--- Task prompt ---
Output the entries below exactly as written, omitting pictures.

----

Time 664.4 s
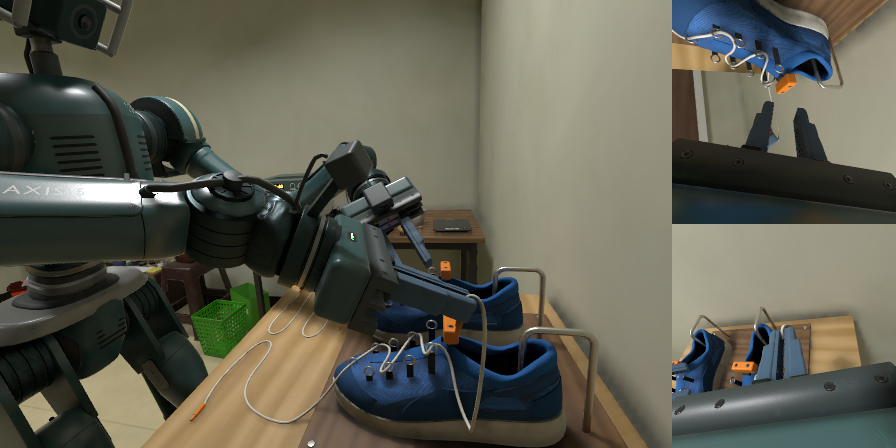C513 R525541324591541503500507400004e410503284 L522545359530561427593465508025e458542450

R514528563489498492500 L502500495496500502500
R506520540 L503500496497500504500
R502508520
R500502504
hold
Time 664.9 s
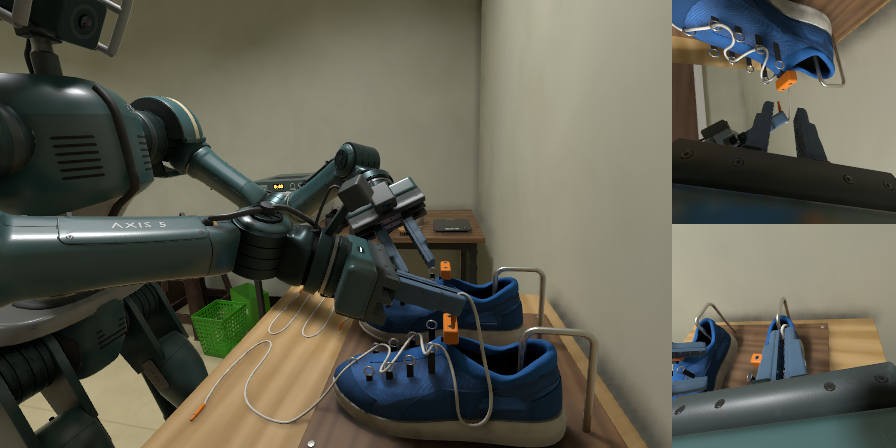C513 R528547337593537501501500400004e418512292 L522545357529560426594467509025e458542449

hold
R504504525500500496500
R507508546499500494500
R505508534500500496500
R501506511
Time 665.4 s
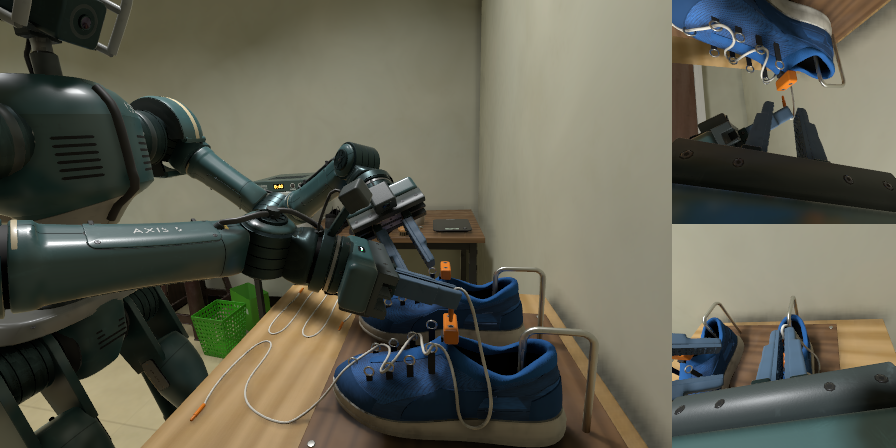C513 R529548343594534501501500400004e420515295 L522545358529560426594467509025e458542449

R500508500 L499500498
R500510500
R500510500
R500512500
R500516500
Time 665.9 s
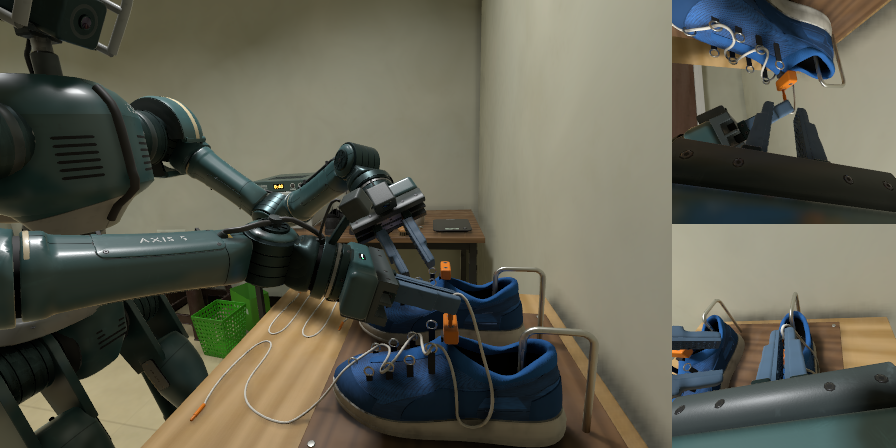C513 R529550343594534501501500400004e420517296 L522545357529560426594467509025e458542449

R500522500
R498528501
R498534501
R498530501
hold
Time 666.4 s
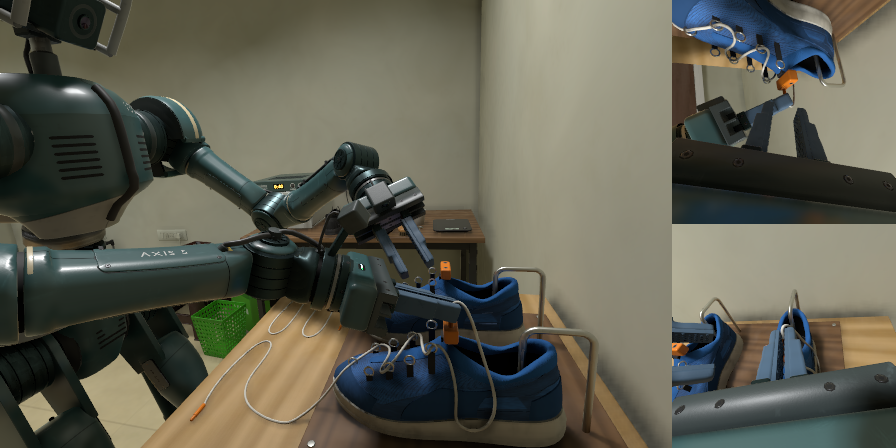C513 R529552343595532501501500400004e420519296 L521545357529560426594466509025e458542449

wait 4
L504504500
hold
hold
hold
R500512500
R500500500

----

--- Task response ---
Time 664.4 s
C513 R525541324591541503500507400004e410503284 L522545359530561427593465508025e458542450

R514528563489498492500 L502500495496500502500
R506520540 L503500496497500504500
R502508520
R500502504
hold
Time 664.9 s
C513 R528547337593537501501500400004e418512292 L522545357529560426594467509025e458542449

hold
R504504525500500496500
R507508546499500494500
R505508534500500496500
R501506511
Time 665.4 s
C513 R529548343594534501501500400004e420515295 L522545358529560426594467509025e458542449

R500508500 L499500498
R500510500
R500510500
R500512500
R500516500
Time 665.9 s
C513 R529550343594534501501500400004e420517296 L522545357529560426594467509025e458542449

R500522500
R498528501
R498534501
R498530501
hold
Time 666.4 s
C513 R529552343595532501501500400004e420519296 L521545357529560426594466509025e458542449

wait 4
L504504500
hold
hold
hold
R500512500
R500500500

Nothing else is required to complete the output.